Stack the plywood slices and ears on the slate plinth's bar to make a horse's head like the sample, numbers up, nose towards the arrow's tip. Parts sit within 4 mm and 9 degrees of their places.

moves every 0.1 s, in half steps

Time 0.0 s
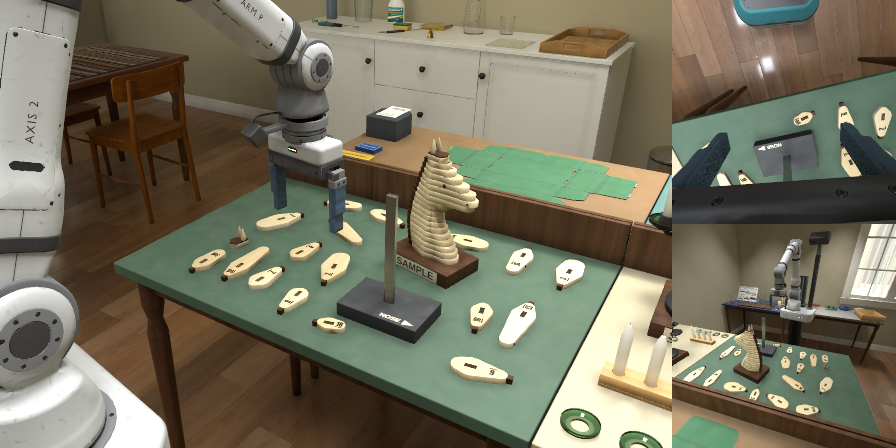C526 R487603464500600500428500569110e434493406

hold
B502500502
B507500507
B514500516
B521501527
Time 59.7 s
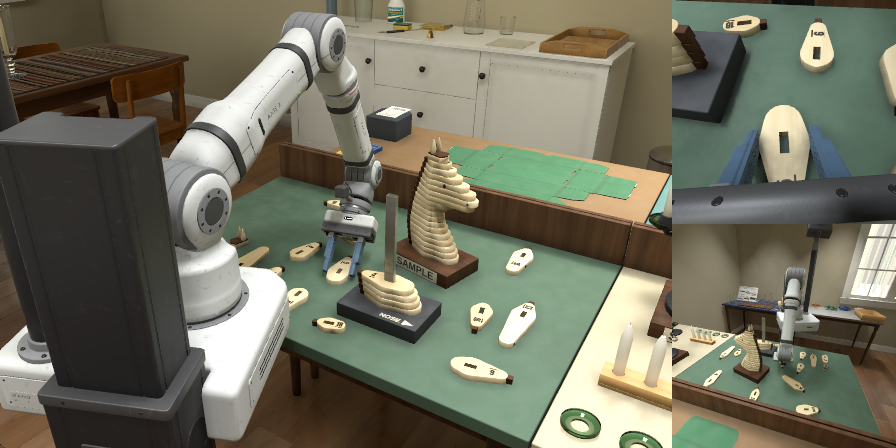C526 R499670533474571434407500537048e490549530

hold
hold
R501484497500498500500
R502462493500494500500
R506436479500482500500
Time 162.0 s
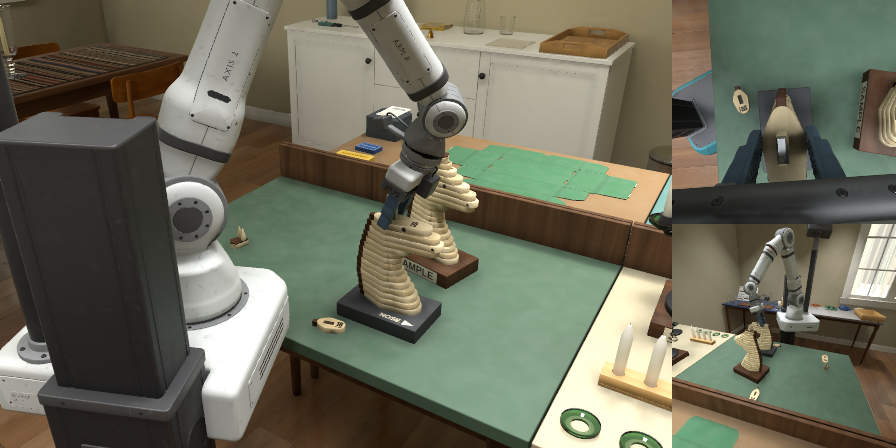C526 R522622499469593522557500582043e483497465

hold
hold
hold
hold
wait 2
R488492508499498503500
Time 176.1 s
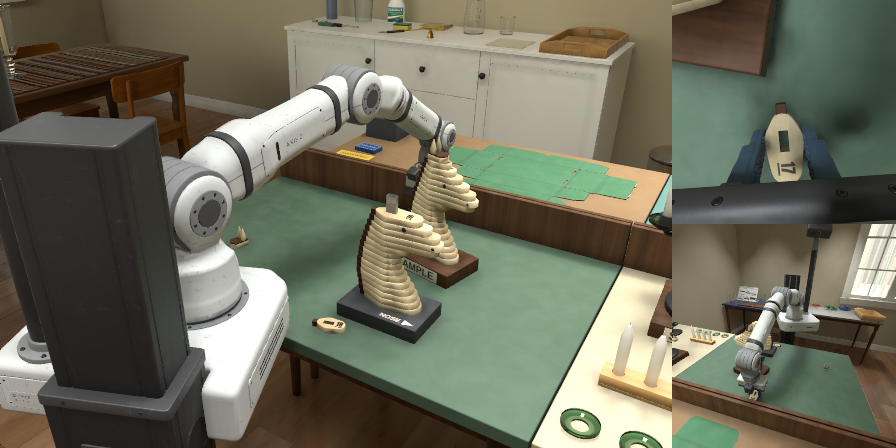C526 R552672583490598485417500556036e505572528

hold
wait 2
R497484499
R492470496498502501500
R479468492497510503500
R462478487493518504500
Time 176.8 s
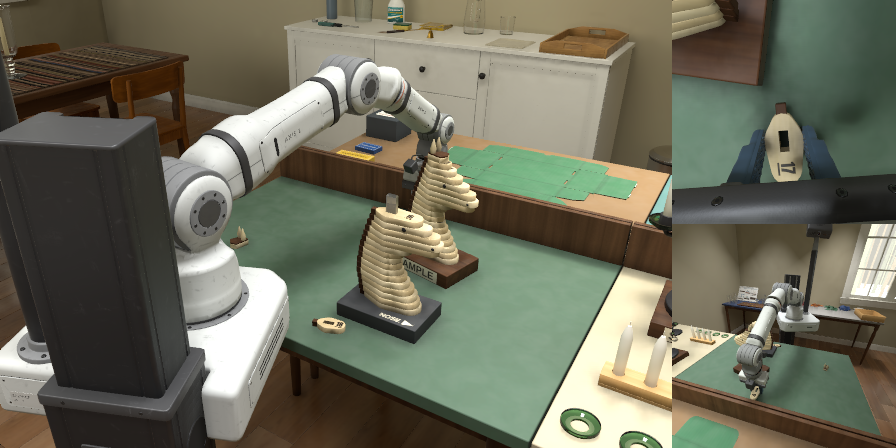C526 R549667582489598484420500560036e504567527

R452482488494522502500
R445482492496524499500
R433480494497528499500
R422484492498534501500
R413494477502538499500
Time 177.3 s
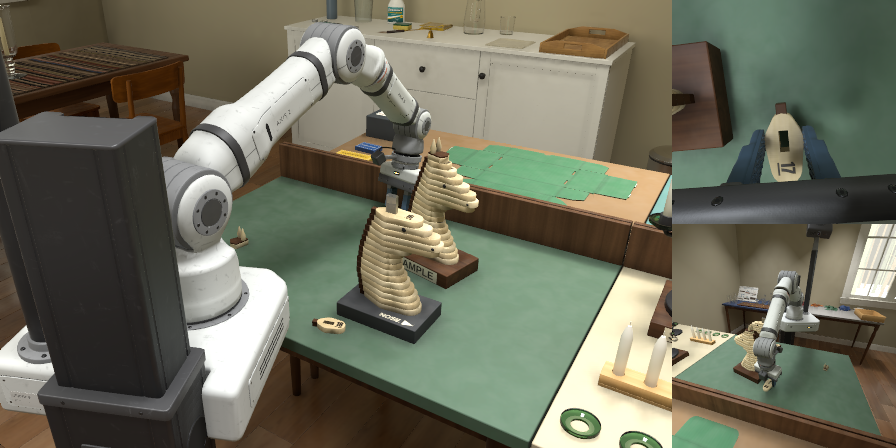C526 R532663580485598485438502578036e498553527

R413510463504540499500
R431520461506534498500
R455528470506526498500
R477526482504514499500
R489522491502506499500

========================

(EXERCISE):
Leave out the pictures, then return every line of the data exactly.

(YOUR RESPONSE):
Stack the plywood slices and ears on the slate plinth's bar to make a horse's head like the sample, numbers up, nose towards the arrow's tip. Parts sit within 4 mm and 9 degrees of their places.

moves every 0.1 s, in half steps

Time 0.0 s
C526 R487603464500600500428500569110e434493406

hold
B502500502
B507500507
B514500516
B521501527
Time 59.7 s
C526 R499670533474571434407500537048e490549530

hold
hold
R501484497500498500500
R502462493500494500500
R506436479500482500500
Time 162.0 s
C526 R522622499469593522557500582043e483497465

hold
hold
hold
hold
wait 2
R488492508499498503500
Time 176.1 s
C526 R552672583490598485417500556036e505572528

hold
wait 2
R497484499
R492470496498502501500
R479468492497510503500
R462478487493518504500
Time 176.8 s
C526 R549667582489598484420500560036e504567527

R452482488494522502500
R445482492496524499500
R433480494497528499500
R422484492498534501500
R413494477502538499500
Time 177.3 s
C526 R532663580485598485438502578036e498553527

R413510463504540499500
R431520461506534498500
R455528470506526498500
R477526482504514499500
R489522491502506499500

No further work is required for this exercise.